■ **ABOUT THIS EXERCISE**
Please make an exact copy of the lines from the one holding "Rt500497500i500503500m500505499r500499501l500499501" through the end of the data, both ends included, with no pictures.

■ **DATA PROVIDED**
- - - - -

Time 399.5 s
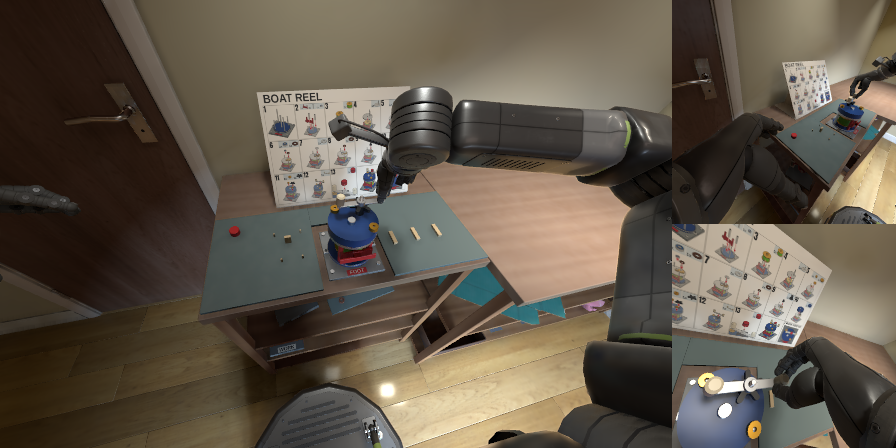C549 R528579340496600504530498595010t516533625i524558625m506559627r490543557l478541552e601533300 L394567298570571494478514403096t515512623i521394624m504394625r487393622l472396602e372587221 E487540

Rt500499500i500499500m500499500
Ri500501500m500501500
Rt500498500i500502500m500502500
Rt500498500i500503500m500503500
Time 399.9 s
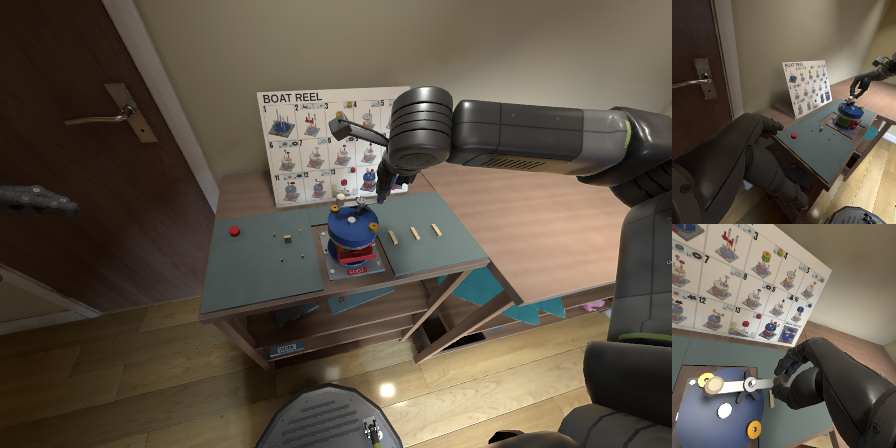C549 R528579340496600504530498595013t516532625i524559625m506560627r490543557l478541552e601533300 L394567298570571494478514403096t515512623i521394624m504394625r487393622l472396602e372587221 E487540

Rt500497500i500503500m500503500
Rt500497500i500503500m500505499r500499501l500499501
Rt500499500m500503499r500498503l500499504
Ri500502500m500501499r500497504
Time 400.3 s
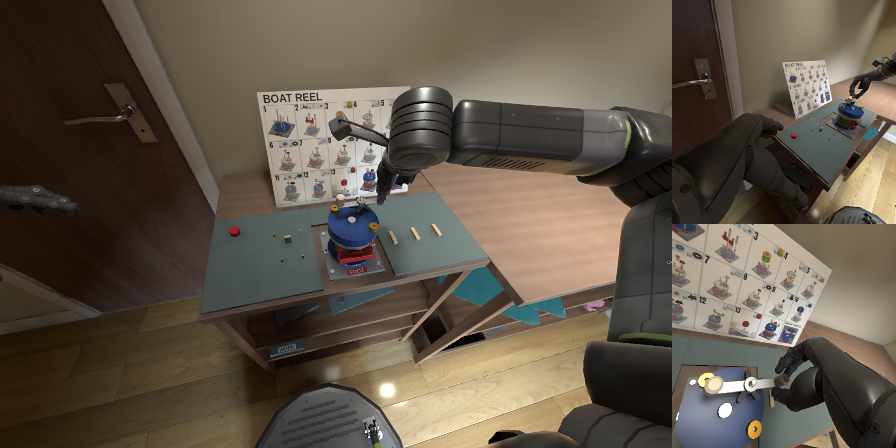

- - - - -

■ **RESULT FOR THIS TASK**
Rt500497500i500503500m500505499r500499501l500499501
Rt500499500m500503499r500498503l500499504
Ri500502500m500501499r500497504
Time 400.3 s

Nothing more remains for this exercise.